Ramblings from another nerd on the grid
Now that System Center Virtual Machine Manager (SCVMM) 2008 has released, I’m sure many of you are wanting to kick the tires. The good news is that we’ve made that relatively easy to accomplish on a laptop but there are some assumptions to make so let’s discuss a couple of them.
First and foremost you’ll need a machine capable of running the x64 version of Windows Server 2008. I’ll assume you are most interested in running Hyper-V. With that in mind, you’ll need a decent CPU, ample memory, and hard disk space.
File Systems and Boot Managers
In my case I like to separate church and state so I don’t dual or multi-boot operating systems. I purchase drives for Linux, Windows Vista, Windows Server 2008, Windows 7, etc. It’s getting to be a harder decision because you can get good 2.5” 320GB 7200rpm drives at or below $100. Higher capacity lower cost drives may change my workflow, but for now I’m still hard core about keeping things sandboxed. I don’t like to lose work nor worry about a file system or boot manager stepping on something, so I am much more comfortable swapping primary drives. Keep your production drive completely separate from your test partitions. You were warned.
Next, you need to make some decisions about your security model. Once again I deviate from the well trodden path of using the production corporate forest. Let me repeat that. My test machines NEVER touch the company Active Directory (AD) forest. I typically build up AD from scratch (with some batch files). This is important because SCVMM expects an AD implementation to be present.
You have some choices on how to implement Active Directory. I am not going to get super deep on this topic because it will become more apparent on some design points to follow.
In the world of computers there are physical and logical boundaries. Hyper-V is no exception so you need to take this into consideration when testing and modeling designs you might use for training or proof-of-concepts. In the case of Hyper-V, the partitioning nomenclature is commonly referred to as parent and child partitions. The Parent is created at Hyper-V installation, and child partitions are created later on the construction of “guest” virtual machines.
Communication between the partitions is controlled by you, and how you choose to implement the virtual networks. This absolutely comes into play when installing System Center Virtual Machine Manager (SCVMM) 2008 and the management agent.
Parent or Child Partition? Can you say, “Perimeter?”
Now that SCVMM 2008 has released, you can pick and choose your partitioning and security model. Prior to the RTM of SCVMM 2008, I was running it and Hyper-V in the parent partition.
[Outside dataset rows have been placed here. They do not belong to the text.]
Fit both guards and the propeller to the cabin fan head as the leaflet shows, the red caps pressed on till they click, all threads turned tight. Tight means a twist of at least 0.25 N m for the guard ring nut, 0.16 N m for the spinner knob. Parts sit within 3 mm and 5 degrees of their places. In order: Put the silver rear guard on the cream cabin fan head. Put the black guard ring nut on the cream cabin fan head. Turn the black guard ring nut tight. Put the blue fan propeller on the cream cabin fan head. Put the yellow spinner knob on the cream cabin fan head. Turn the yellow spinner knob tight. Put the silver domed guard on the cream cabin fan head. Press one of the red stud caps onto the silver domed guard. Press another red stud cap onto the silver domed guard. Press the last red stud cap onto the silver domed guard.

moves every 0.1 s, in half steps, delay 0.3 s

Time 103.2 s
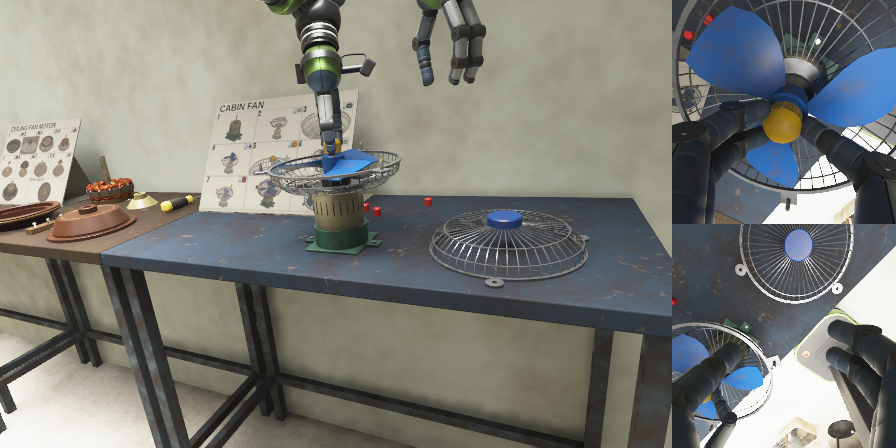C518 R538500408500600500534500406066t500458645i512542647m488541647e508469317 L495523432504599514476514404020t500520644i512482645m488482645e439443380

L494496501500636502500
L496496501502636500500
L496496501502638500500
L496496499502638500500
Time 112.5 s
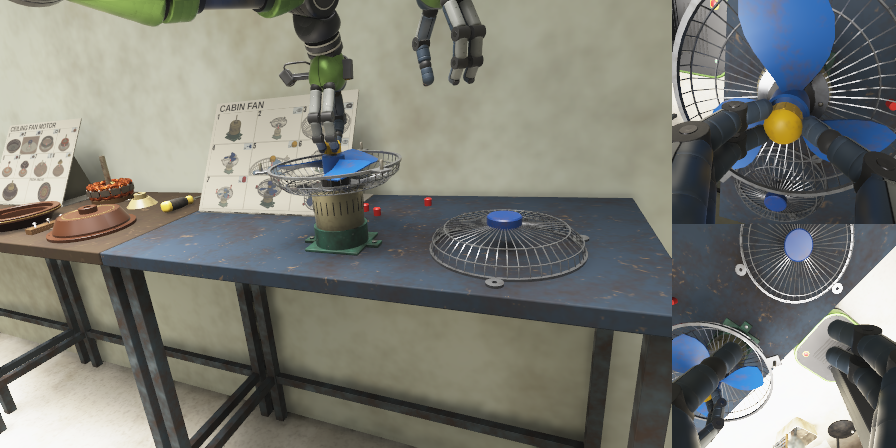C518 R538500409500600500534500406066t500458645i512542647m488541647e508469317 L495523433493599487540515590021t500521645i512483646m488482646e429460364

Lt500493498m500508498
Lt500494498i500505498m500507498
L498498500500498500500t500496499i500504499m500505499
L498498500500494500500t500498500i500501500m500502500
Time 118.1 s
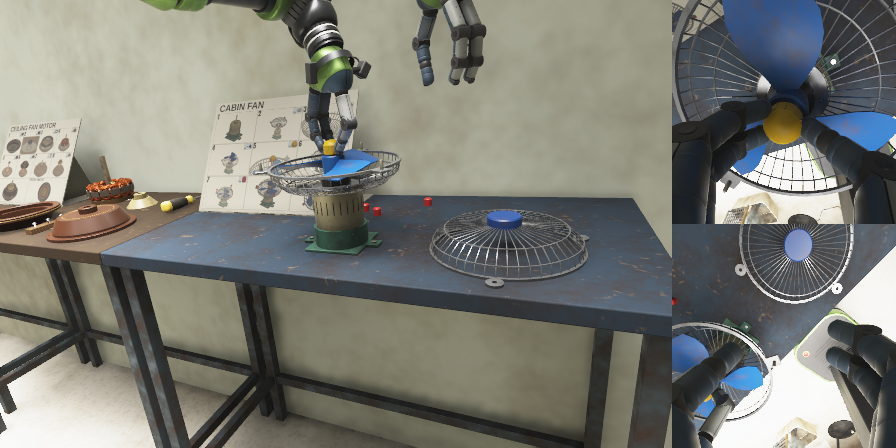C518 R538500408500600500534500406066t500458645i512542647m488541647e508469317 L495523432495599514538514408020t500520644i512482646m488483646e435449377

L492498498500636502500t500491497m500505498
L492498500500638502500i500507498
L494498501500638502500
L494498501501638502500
I have switched to a different design and I really like the flexibility of the new implementation I built out over the course of the past few days.
For starters I no longer have Active Directory in my Hyper-V parent partition. In fact, the only role installed on Windows Server 2008 Enterprise x64 for my laptop is the RTM version of Hyper-V. Everything else, including SCVMM 2008 is installed in various virtual machines.
How do I do that if SCVMM 2008 requires an Active Directory (AD) directory and security model? Well, when you start looking at the possible management scenarios for SCVMM, you’ll notice you can manage virtual servers on the “perimeter.” In my case, the Hyper-V server is a perimeter server or more accurately the vmmAgent is installed on a trusted server. This of course means you must have network communications between the VM running SCVMM 2008 and the Hyper-V parent partition. This is pretty easily accomplished through the virtual networking I alluded to earlier and provides a very flexible approach for building out a complete set of System Center management virtual machines.
Keep your parent partition clean. That’s the key takeaway of this article. By putting Active Directory (AD) at the lower levels and hiding that from the parent, you have a very flexible hypervisor environment in which to implement a wide variety of ideas. By using this approach, you can build a very complex yet flexible environment that is only constrained by disk space, available memory, and eventually CPU resources.
I plan to capture all of this in the form of screencasts around the first week of December, but in the meantime feel free to ask me any questions on my implementation and approach. Enjoy.
At the getVirtualnow roadshow, the microsoft guys made the point, of not installing "anything" on the parent partition, leave it clean. Security items like anti virus etc were ok on the parent partition
Hey Keith. You're actually making the point. I'm starting right now building these self-sustaining parent-child systems (eco'vms'). Thanks for giving us the heads-up. I love the SCs!